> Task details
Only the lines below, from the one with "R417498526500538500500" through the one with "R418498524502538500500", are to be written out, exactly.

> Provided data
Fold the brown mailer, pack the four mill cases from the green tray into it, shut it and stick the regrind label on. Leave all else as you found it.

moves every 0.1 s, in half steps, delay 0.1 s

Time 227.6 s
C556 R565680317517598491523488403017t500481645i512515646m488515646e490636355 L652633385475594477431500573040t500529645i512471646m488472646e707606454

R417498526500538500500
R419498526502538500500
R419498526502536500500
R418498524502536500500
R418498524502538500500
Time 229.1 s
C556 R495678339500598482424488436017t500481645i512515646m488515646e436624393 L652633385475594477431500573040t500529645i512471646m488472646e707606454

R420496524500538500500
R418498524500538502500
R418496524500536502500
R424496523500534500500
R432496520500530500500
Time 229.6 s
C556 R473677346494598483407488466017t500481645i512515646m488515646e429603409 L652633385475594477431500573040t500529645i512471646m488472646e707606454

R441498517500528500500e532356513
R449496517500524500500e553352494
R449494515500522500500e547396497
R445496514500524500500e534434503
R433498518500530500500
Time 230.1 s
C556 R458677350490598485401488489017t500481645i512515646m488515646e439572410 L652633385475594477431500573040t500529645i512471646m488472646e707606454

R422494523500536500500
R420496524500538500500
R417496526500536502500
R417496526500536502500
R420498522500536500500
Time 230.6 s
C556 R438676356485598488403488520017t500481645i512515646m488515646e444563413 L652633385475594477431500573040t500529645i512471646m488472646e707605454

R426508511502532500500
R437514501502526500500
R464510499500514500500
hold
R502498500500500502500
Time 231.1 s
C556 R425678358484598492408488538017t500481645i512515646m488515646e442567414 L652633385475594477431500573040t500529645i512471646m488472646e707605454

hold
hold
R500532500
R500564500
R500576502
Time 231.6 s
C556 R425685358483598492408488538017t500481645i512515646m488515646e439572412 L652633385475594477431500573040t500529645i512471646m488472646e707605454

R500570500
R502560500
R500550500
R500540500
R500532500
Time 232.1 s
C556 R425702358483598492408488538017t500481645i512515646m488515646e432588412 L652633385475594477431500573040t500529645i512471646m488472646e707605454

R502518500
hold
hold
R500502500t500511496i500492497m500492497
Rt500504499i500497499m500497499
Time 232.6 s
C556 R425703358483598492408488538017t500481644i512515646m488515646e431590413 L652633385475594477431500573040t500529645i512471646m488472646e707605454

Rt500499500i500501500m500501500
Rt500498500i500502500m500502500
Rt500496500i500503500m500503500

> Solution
R417498526500538500500
R419498526502538500500
R419498526502536500500
R418498524502536500500
R418498524502538500500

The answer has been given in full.